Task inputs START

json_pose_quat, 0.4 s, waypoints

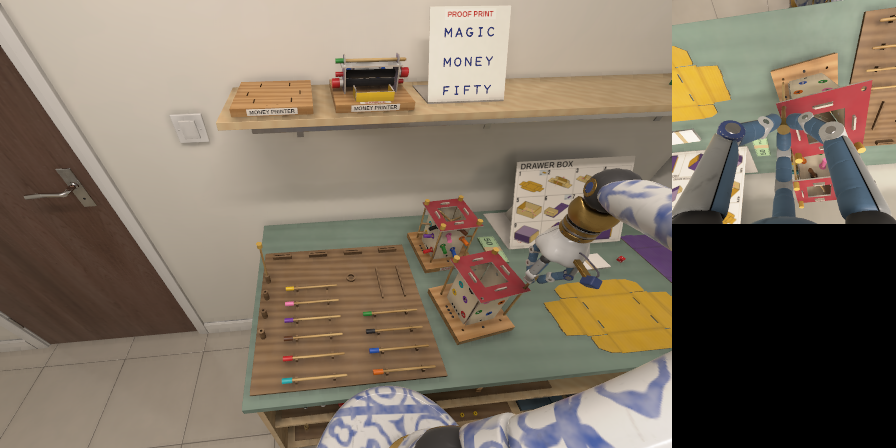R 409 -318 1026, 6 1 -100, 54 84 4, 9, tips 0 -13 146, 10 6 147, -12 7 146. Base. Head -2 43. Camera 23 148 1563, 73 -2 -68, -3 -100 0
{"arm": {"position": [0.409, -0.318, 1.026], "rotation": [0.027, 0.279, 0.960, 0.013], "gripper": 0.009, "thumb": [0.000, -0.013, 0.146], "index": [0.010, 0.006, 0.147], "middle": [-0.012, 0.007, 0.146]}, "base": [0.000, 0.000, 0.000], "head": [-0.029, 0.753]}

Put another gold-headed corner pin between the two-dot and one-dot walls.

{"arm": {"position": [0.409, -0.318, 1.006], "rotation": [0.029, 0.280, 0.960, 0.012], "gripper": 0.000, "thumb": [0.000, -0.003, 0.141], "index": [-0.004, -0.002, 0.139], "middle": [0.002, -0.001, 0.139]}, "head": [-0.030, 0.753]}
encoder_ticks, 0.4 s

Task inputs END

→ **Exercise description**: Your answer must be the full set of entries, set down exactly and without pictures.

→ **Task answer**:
json_pose_quat, 0.4 s, waypoints

R 409 -318 1026, 6 1 -100, 54 84 4, 9, tips 0 -13 146, 10 6 147, -12 7 146. Base. Head -2 43. Camera 23 148 1563, 73 -2 -68, -3 -100 0
{"arm": {"position": [0.409, -0.318, 1.026], "rotation": [0.027, 0.279, 0.960, 0.013], "gripper": 0.009, "thumb": [0.000, -0.013, 0.146], "index": [0.010, 0.006, 0.147], "middle": [-0.012, 0.007, 0.146]}, "base": [0.000, 0.000, 0.000], "head": [-0.029, 0.753]}

Put another gold-headed corner pin between the two-dot and one-dot walls.

{"arm": {"position": [0.409, -0.318, 1.006], "rotation": [0.029, 0.280, 0.960, 0.012], "gripper": 0.000, "thumb": [0.000, -0.003, 0.141], "index": [-0.004, -0.002, 0.139], "middle": [0.002, -0.001, 0.139]}, "head": [-0.030, 0.753]}
encoder_ticks, 0.4 s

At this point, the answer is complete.